Since the 1960s, mass culture and art, with industrial reproduction and modern communication technology as material means, has become a global cultural landscape with an irresistible momentum. All kinds of cultural images, photos, photography, television, movies, and their reproduction and mass production, like commodity production, surround the world today with all kinds of cultural illusions, which obscure the authenticity of real things and works of art themselves and lead to the unrealization of society and the world. In contemporary society, we must have a clear understanding of popular art and culture. As a spiritual way for people to solve the shortcomings of modern scientific and technological civilization in the 20th century, popular art and culture can help contemporary people. However, on the one hand, it destroys the subject's artistic feelings by physiological catharsis, on the other hand, it becomes a tool to control people's own spiritual production with the help of modern communication technology, so it is by no means a real art, nor is it a way to liberate human hearts.
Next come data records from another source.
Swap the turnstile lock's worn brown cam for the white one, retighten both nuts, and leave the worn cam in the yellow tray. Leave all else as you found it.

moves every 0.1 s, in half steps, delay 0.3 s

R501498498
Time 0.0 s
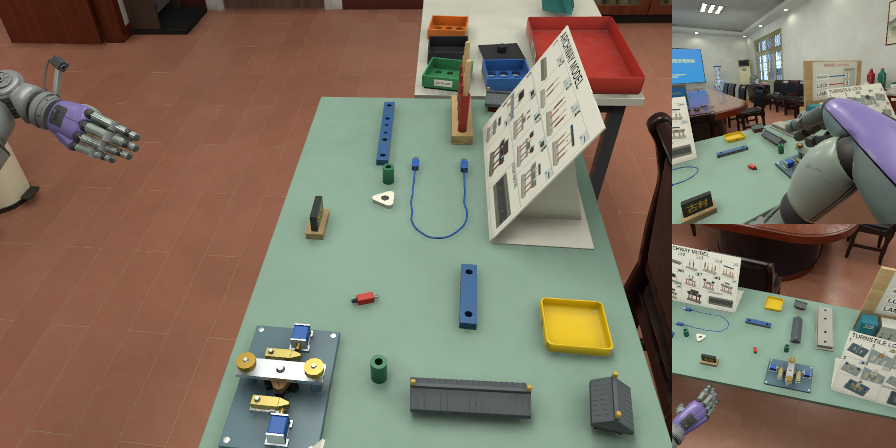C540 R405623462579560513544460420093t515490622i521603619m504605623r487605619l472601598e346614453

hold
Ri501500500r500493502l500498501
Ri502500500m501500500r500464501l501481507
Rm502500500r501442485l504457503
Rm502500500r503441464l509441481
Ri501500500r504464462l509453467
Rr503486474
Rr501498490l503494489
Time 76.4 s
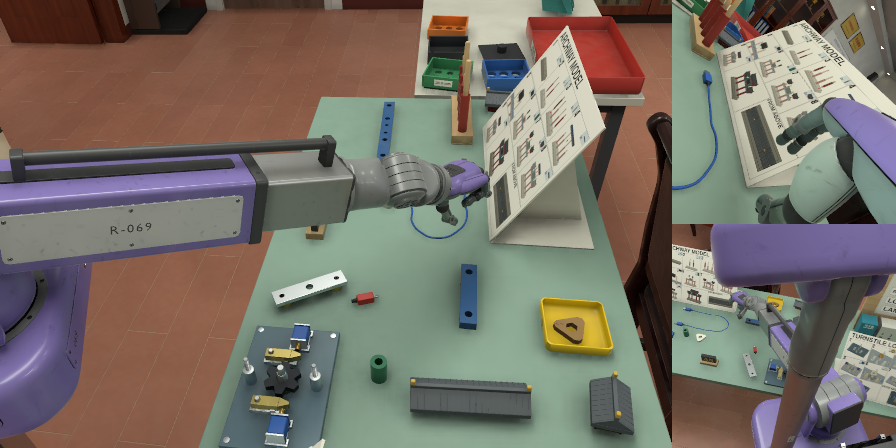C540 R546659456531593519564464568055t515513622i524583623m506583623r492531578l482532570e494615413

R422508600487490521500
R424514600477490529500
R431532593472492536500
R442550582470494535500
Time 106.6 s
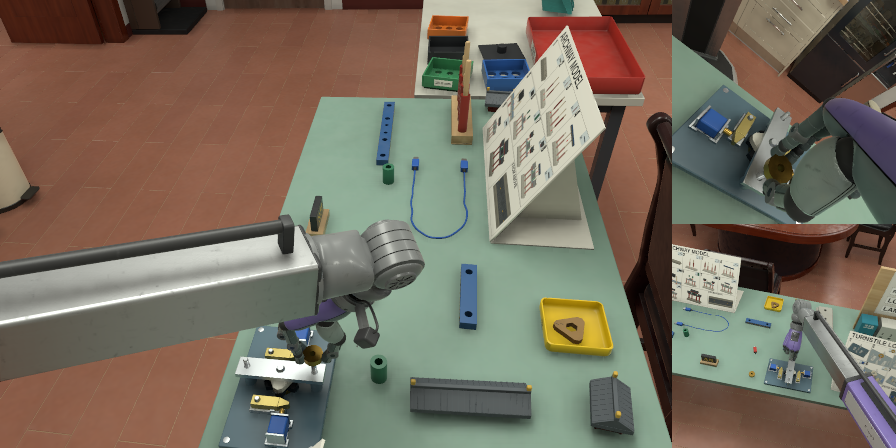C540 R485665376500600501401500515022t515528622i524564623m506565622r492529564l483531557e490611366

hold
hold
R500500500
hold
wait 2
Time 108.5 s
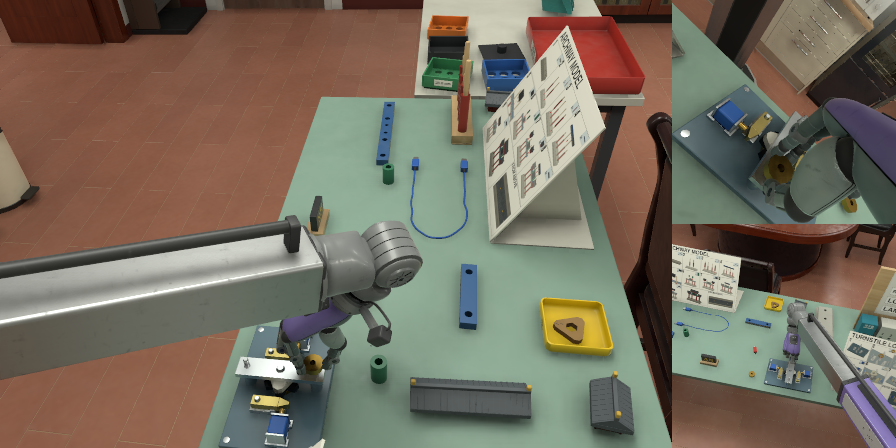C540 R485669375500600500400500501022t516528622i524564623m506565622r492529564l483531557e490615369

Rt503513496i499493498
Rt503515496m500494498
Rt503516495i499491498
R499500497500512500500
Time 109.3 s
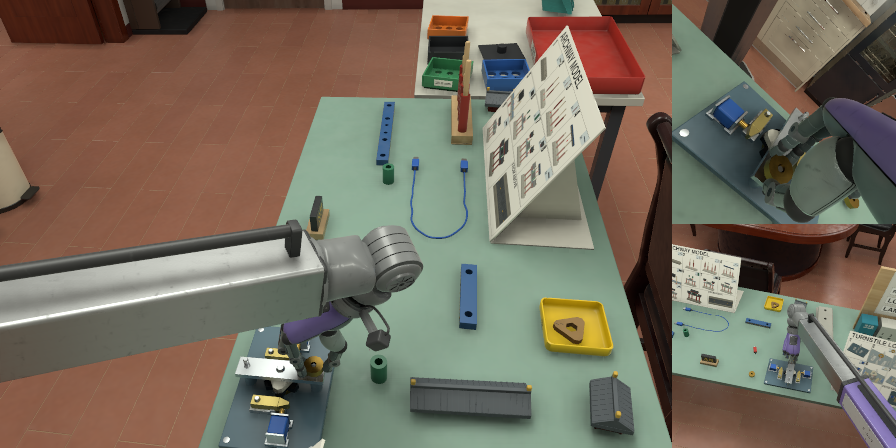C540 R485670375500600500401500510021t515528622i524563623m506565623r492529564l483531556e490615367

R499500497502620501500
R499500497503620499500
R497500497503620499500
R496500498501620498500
The negative influence of popular culture and art on human beings has been noticed by many western scholars. Judging from the influence of popular culture and art on subjective artistic feelings, art consumption's journalism and commercialization denied the subjectivity of human individuals in aesthetic activities. At this time, art consumption is bound to become a tool to deprive and alienate people themselves. As toffler pointed out: "In these large-scale media tools, from newspapers to radio, movies and television, we once again found the embodiment of the basic principles of the workshop. All these media tools, with the same imprint, spread to the minds of thousands of people, just like a factory casting products of the same specifications and selling them to thousands of families. Standardized' facts', standardized replicas and mass-produced finished products have been processed by several centralized' thought workshops' and continuously flowed to millions of consumers. Without such an extensive and powerful information and communication system, industrial civilization could not have such a scale and play such an effective function today. " ([America] toffler: The Third Wave, translated by Zhu Zhiyan, Joint Publishing Company, 1988, p. 88. Moreover, once this spiritual workshop replaces the individuality and aesthetic creativity of artistic production and consumption, it will inevitably make people themselves according to a certain ideology, as Rhett said: "Machines can no longer only make material products, but also make ideas. Millions of people live on the same popular art, which is the most harmful abstract form, so their ability to grasp any human reality is rapidly disappearing. If, among the lonely people, there is a face that occasionally shines with the brilliance of human nature, it will soon disappear again because of the hypnosis of the TV screen. " ([America] Barrett: Irrational Man, translated by Peng Jingxi, Heilongjiang Education Press, 1988, p. 27 1. )

Contemporary popular culture controls the production and consumption of artistic culture itself with the help of modern communication technology. How to cope with the challenges brought by contemporary cultural and artistic activities and enhance the cultural taste and aesthetic connotation of popular art has become the primary issue in the development of contemporary art.